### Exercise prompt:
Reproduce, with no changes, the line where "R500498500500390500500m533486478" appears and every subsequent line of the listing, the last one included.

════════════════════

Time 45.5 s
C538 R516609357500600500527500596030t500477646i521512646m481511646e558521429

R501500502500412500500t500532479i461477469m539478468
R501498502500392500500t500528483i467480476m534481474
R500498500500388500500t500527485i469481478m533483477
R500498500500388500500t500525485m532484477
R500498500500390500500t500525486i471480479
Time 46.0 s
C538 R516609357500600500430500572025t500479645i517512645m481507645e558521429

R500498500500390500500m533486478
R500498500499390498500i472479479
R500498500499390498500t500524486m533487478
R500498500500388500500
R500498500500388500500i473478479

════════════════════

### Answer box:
R500498500500390500500m533486478
R500498500499390498500i472479479
R500498500499390498500t500524486m533487478
R500498500500388500500
R500498500500388500500i473478479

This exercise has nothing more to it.